Aquarell auf Aquarellbütten ca. 15 x 21 cm

„Langtan Range“ ist keine bloße Landschaftsstudie. Dieses Aquarell wirkt wie eine Erinnerung an einen Ort, den man vielleicht niemals physisch betreten hat  und der dennoch tief im Inneren bekannt erscheint. Die zarten Verläufe aus Violett, Blau und Lichtgelb öffnen einen Raum zwischen Realität und Vision. Die Bergkette erhebt sich nicht monumental oder bedrohlich, sondern wie eine stille geistige Präsenz, die den Horizont bewacht. Gerade in der Zurückhaltung liegt die Kraft dieses Bildes. Es schreit nicht. Es flüstert. Und genau deshalb zieht es den Betrachter immer tiefer hinein.

Die Langtang-Region in Nepal, nahe der tibetischen Grenze gelegen, gilt als eine der ursprünglichsten und zugleich spirituell aufgeladenen Landschaften des Himalayas. In diesem Bild wird daraus jedoch kein touristisches Motiv, sondern ein inneres Territorium. Die Berge erscheinen wie alte Bewusstseinsformen, die seit Jahrtausenden über das menschliche Werden wachen. Die violetten Konturen erinnern an Traumzustände, an Meditation, an Übergänge zwischen Wachsein und Erinnerung. Das Licht unterhalb der Gipfel wirkt beinahe unwirklich, als würde sich dort ein verborgenes Tal öffnen, ein Ort der Einkehr oder vielleicht sogar der Verwandlung.
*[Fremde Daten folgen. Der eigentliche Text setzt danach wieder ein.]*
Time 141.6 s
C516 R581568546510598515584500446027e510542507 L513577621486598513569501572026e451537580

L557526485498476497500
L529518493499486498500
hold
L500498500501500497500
Besonders faszinierend ist der Kontrast zwischen der sanften Weite des Hintergrunds und den dunkleren, fast nervösen Strukturen im Vordergrund. Dort scheint sich das Irdische zu verdichten: Vegetation, Schatten, Bewegung, vielleicht sogar menschliche Spuren. Doch dahinter beginnt sofort wieder das Offene, das Grenzenlose. Genau daraus entsteht die emotionale Spannung dieses Werkes. Der Mensch steht hier am Rand seiner gewohnten Welt und blickt in etwas Größeres hinein.
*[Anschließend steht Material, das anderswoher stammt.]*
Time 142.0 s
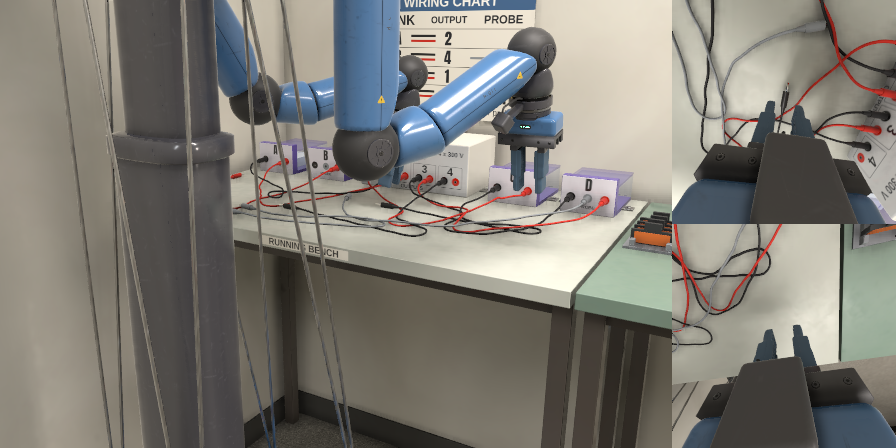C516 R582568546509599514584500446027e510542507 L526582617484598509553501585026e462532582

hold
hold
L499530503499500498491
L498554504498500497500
Die Farbigkeit besitzt eine fast musikalische Qualität. Das kühle Blau der Ferne, die warmen Rot- und Goldtöne am Boden und das transparente Weiß des Himmels erzeugen eine Atmosphäre von Morgenlicht, Erinnerung und Sehnsucht. Man glaubt beinahe, die dünne Höhenluft zu spüren. Gleichzeitig bleibt alles bewusst unvollständig. Das Bild erklärt nichts. Es lässt Raum. Und gerade dieser Raum macht es so poetisch.
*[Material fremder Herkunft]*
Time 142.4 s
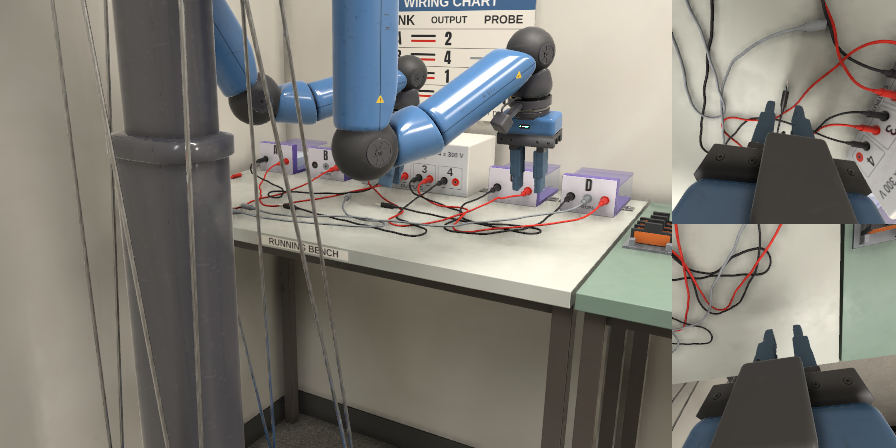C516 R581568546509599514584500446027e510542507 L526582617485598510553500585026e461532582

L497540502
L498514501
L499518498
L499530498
„Langtan Range“ erzählt von der Sehnsucht nach Weite, nicht nur geografisch, sondern innerlich. Von jenem seltenen Moment, in dem Landschaft zur Spiegelung des Bewusstseins wird. Die Berge stehen hier nicht für Natur allein, sondern für Stille, Würde und die Möglichkeit, sich selbst wieder näherzukommen. Dieses kleine Aquarell besitzt dadurch eine erstaunliche Tiefe. Es ist kein Panorama. Es ist ein Zustand.